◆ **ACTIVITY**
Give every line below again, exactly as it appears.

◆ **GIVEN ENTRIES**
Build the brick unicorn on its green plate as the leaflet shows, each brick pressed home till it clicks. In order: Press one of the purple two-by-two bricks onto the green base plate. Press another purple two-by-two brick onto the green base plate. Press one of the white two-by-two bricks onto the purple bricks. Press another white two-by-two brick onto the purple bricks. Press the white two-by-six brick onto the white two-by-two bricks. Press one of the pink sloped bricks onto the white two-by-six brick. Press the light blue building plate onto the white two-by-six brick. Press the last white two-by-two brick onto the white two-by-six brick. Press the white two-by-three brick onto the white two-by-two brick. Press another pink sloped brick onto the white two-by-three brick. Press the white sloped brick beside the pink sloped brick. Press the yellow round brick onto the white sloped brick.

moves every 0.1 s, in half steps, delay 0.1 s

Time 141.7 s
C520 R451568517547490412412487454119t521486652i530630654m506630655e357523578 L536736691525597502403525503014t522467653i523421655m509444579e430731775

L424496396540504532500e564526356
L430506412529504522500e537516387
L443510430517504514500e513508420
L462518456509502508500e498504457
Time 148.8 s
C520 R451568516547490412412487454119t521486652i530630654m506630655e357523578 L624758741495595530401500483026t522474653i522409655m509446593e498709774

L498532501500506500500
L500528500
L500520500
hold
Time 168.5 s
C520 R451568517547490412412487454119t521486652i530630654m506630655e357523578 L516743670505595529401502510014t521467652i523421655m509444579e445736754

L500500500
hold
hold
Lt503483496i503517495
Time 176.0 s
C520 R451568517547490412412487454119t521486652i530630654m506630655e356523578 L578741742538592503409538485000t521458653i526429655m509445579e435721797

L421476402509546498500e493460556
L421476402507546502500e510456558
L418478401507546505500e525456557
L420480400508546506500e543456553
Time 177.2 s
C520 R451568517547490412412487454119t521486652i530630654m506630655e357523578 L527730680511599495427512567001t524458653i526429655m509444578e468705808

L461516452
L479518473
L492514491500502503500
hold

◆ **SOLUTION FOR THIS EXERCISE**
Build the brick unicorn on its green plate as the leaflet shows, each brick pressed home till it clicks. In order: Press one of the purple two-by-two bricks onto the green base plate. Press another purple two-by-two brick onto the green base plate. Press one of the white two-by-two bricks onto the purple bricks. Press another white two-by-two brick onto the purple bricks. Press the white two-by-six brick onto the white two-by-two bricks. Press one of the pink sloped bricks onto the white two-by-six brick. Press the light blue building plate onto the white two-by-six brick. Press the last white two-by-two brick onto the white two-by-six brick. Press the white two-by-three brick onto the white two-by-two brick. Press another pink sloped brick onto the white two-by-three brick. Press the white sloped brick beside the pink sloped brick. Press the yellow round brick onto the white sloped brick.

moves every 0.1 s, in half steps, delay 0.1 s

Time 141.7 s
C520 R451568517547490412412487454119t521486652i530630654m506630655e357523578 L536736691525597502403525503014t522467653i523421655m509444579e430731775

L424496396540504532500e564526356
L430506412529504522500e537516387
L443510430517504514500e513508420
L462518456509502508500e498504457
Time 148.8 s
C520 R451568516547490412412487454119t521486652i530630654m506630655e357523578 L624758741495595530401500483026t522474653i522409655m509446593e498709774

L498532501500506500500
L500528500
L500520500
hold
Time 168.5 s
C520 R451568517547490412412487454119t521486652i530630654m506630655e357523578 L516743670505595529401502510014t521467652i523421655m509444579e445736754

L500500500
hold
hold
Lt503483496i503517495
Time 176.0 s
C520 R451568517547490412412487454119t521486652i530630654m506630655e356523578 L578741742538592503409538485000t521458653i526429655m509445579e435721797

L421476402509546498500e493460556
L421476402507546502500e510456558
L418478401507546505500e525456557
L420480400508546506500e543456553
Time 177.2 s
C520 R451568517547490412412487454119t521486652i530630654m506630655e357523578 L527730680511599495427512567001t524458653i526429655m509444578e468705808

L461516452
L479518473
L492514491500502503500
hold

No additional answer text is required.